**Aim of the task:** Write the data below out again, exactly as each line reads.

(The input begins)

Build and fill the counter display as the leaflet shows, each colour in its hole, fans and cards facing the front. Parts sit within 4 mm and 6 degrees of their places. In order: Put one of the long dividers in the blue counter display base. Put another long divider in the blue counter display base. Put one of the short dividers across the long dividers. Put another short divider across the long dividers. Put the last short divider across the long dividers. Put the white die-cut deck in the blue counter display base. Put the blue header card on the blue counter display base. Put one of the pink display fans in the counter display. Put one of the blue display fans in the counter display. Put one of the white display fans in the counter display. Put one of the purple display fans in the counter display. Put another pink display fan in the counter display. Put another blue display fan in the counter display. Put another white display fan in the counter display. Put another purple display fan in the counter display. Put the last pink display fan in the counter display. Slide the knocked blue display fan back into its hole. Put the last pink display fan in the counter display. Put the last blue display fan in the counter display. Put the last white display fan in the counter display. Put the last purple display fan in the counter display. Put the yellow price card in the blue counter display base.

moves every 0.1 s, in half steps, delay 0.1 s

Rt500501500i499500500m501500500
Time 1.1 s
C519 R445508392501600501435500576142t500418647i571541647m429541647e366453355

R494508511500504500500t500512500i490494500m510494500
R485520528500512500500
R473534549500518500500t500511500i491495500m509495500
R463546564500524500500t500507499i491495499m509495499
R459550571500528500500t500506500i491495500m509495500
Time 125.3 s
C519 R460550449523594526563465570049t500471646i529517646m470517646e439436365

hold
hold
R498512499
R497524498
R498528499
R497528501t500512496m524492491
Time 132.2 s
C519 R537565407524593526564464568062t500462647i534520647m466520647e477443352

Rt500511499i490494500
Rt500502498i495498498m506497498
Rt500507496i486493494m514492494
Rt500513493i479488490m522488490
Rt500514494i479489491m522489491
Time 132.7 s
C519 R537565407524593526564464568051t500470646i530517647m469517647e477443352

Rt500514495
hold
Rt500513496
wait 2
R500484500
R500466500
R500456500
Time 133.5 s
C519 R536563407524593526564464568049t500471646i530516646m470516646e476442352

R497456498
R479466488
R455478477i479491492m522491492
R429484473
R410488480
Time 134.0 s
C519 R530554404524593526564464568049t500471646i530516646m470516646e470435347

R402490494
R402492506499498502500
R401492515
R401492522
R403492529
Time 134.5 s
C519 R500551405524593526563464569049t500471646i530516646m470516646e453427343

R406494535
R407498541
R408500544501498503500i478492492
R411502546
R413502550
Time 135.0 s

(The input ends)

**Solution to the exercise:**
Build and fill the counter display as the leaflet shows, each colour in its hole, fans and cards facing the front. Parts sit within 4 mm and 6 degrees of their places. In order: Put one of the long dividers in the blue counter display base. Put another long divider in the blue counter display base. Put one of the short dividers across the long dividers. Put another short divider across the long dividers. Put the last short divider across the long dividers. Put the white die-cut deck in the blue counter display base. Put the blue header card on the blue counter display base. Put one of the pink display fans in the counter display. Put one of the blue display fans in the counter display. Put one of the white display fans in the counter display. Put one of the purple display fans in the counter display. Put another pink display fan in the counter display. Put another blue display fan in the counter display. Put another white display fan in the counter display. Put another purple display fan in the counter display. Put the last pink display fan in the counter display. Slide the knocked blue display fan back into its hole. Put the last pink display fan in the counter display. Put the last blue display fan in the counter display. Put the last white display fan in the counter display. Put the last purple display fan in the counter display. Put the yellow price card in the blue counter display base.

moves every 0.1 s, in half steps, delay 0.1 s

Rt500501500i499500500m501500500
Time 1.1 s
C519 R445508392501600501435500576142t500418647i571541647m429541647e366453355

R494508511500504500500t500512500i490494500m510494500
R485520528500512500500
R473534549500518500500t500511500i491495500m509495500
R463546564500524500500t500507499i491495499m509495499
R459550571500528500500t500506500i491495500m509495500
Time 125.3 s
C519 R460550449523594526563465570049t500471646i529517646m470517646e439436365

hold
hold
R498512499
R497524498
R498528499
R497528501t500512496m524492491
Time 132.2 s
C519 R537565407524593526564464568062t500462647i534520647m466520647e477443352

Rt500511499i490494500
Rt500502498i495498498m506497498
Rt500507496i486493494m514492494
Rt500513493i479488490m522488490
Rt500514494i479489491m522489491
Time 132.7 s
C519 R537565407524593526564464568051t500470646i530517647m469517647e477443352

Rt500514495
hold
Rt500513496
wait 2
R500484500
R500466500
R500456500
Time 133.5 s
C519 R536563407524593526564464568049t500471646i530516646m470516646e476442352

R497456498
R479466488
R455478477i479491492m522491492
R429484473
R410488480
Time 134.0 s
C519 R530554404524593526564464568049t500471646i530516646m470516646e470435347

R402490494
R402492506499498502500
R401492515
R401492522
R403492529
Time 134.5 s
C519 R500551405524593526563464569049t500471646i530516646m470516646e453427343

R406494535
R407498541
R408500544501498503500i478492492
R411502546
R413502550
Time 135.0 s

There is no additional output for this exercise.